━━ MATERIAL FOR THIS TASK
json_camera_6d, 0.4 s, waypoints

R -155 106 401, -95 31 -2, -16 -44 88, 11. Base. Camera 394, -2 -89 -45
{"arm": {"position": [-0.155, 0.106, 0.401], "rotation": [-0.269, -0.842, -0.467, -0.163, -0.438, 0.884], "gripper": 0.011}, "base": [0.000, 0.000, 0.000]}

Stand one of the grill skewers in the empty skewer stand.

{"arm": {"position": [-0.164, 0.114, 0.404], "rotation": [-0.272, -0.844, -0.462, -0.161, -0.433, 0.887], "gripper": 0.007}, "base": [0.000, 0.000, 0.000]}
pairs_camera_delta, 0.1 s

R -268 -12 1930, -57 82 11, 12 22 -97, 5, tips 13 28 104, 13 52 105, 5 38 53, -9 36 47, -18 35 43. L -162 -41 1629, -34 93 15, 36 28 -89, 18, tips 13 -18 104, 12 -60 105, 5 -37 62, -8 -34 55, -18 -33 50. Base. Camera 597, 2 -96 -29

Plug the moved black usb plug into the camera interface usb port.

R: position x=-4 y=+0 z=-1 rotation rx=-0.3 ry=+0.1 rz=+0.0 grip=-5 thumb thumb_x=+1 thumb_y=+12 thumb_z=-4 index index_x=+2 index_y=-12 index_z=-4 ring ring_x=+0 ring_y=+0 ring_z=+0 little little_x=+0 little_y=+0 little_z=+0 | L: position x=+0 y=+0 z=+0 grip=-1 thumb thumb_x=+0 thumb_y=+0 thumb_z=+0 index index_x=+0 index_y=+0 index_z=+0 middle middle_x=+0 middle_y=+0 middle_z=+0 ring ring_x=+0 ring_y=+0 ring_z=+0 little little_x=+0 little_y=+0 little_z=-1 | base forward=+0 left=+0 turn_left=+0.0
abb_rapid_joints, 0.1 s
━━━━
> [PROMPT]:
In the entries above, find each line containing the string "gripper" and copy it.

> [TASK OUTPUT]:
{"arm": {"position": [-0.155, 0.106, 0.401], "rotation": [-0.269, -0.842, -0.467, -0.163, -0.438, 0.884], "gripper": 0.011}, "base": [0.000, 0.000, 0.000]}
{"arm": {"position": [-0.164, 0.114, 0.404], "rotation": [-0.272, -0.844, -0.462, -0.161, -0.433, 0.887], "gripper": 0.007}, "base": [0.000, 0.000, 0.000]}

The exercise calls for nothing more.